Glaxo stopped recruiting the following day, saying it had already gathered the necessary number of participants, the official said.

Ana Maria Marchesse, who heads one of two groups that notified the national food and drug administration, told The Associated Press that she’d witnessed “poor ethical management” of patient recruitment.

“They didn’t explain to the parents that this was an experimental vaccine, and a lot of the parents who signed consent forms were illiterate,” said Marchesse, a pediatrician who heads the Health Professionals’ Labor Association in the northern Argentine province of Santiago del Estero, where she said seven of the 14 children died.
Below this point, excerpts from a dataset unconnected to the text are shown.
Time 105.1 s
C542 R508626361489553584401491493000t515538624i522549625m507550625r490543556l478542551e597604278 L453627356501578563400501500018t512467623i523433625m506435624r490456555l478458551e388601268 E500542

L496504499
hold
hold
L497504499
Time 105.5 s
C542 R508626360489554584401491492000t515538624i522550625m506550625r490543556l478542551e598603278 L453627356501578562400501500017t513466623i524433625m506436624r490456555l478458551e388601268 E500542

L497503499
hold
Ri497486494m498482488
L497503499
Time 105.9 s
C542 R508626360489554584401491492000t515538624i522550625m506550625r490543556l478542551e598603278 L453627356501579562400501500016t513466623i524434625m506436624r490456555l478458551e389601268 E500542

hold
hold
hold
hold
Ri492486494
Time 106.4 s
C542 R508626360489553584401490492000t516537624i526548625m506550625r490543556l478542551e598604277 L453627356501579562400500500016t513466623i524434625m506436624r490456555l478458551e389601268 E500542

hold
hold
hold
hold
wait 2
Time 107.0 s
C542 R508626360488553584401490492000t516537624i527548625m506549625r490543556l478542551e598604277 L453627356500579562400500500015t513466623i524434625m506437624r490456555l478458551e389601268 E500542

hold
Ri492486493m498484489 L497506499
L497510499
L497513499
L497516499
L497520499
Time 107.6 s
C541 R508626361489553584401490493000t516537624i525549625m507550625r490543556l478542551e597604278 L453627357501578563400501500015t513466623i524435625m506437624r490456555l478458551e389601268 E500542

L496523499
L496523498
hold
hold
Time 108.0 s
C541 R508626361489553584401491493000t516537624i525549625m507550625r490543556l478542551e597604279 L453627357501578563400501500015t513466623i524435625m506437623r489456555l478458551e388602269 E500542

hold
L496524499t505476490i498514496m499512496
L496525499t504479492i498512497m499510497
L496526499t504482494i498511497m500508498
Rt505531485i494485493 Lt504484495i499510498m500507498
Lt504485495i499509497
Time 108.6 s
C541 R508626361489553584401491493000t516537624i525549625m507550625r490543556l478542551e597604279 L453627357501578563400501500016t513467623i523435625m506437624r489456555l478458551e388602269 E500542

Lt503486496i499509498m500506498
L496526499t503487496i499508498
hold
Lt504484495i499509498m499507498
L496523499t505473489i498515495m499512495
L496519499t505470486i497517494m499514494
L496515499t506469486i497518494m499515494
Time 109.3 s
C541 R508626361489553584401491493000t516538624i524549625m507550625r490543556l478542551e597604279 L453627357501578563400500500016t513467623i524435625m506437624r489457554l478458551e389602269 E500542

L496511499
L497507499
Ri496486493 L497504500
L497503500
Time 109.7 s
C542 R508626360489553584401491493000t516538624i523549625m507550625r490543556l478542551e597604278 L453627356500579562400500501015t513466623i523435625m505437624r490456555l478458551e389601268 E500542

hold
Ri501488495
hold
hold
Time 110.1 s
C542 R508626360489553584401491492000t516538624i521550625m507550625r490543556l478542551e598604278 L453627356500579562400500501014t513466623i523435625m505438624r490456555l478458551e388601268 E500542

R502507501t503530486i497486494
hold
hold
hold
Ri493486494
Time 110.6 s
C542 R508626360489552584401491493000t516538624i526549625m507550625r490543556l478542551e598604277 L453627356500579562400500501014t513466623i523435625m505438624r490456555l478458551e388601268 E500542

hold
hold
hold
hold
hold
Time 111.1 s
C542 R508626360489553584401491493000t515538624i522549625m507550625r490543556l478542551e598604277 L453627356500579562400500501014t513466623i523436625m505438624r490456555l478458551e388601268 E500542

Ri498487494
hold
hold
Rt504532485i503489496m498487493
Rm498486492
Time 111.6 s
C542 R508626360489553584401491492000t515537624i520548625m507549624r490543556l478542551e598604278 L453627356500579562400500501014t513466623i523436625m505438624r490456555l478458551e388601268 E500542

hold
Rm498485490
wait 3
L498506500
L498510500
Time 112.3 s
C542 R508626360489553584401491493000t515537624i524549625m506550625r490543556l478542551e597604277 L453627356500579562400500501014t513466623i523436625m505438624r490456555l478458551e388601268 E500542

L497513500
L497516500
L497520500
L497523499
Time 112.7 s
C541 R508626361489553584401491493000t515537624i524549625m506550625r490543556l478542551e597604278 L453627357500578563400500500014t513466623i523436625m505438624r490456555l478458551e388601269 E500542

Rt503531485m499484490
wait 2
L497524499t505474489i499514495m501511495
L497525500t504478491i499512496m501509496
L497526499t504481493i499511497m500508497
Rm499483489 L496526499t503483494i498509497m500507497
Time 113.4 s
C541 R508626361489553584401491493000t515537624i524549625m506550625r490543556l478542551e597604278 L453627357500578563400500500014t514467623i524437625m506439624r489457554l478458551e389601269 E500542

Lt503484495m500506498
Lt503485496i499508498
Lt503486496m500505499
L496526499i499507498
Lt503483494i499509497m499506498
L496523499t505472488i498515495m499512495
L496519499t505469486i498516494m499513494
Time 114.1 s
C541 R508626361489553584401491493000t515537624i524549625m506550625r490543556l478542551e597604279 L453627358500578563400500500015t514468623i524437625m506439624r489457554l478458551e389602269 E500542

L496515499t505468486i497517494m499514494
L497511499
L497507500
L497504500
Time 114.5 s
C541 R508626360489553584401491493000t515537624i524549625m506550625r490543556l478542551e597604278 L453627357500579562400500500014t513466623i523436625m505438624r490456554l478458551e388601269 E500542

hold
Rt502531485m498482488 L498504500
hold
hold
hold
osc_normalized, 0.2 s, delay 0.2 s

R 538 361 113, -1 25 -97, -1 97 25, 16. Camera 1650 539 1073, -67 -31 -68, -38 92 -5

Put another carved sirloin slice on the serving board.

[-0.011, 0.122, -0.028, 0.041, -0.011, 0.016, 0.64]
“In some cases, they first gave them the vaccine and then gave them a 13-page consent form to sign that I had to read three times to understand,” she added.

Marchesse said her group and a provincial doctors’ association reported what they saw to the food and drug administration.

Glaxo’s trial includes thousands of babies in Argentina, where Alspach said 12 children died; in Panama, where another two died; and in Chile. The natural infant death rate in those countries from pneumonia is 4 to 5 of every 1,000 live births — more than four times the rate seen in the study, Alspach said.

Pneumonia is the world’s top killer among infectious diseases, causing more than 2 million deaths a year in children under five, mostly in developing countries, she said.

The company is testing the vaccine in more than 40 clinical studies around the world, she added. Data from other studies show the vaccine is about as safe and tolerable as competitor Wyeth’s blockbuster Prevnar, a vaccine widely used against pneumococcal disease, she said.

Still, the Argentine province of Santiago del Estero is conducting a separate inquiry into the deaths of the seven children there, local Health Minister Franklin Moyano told state news media.

“While legal authorities investigate, we’re in an observation phase to see if everything happened as expected, or if there were deviations that caused damage, in this case the death of seven kids,” he said.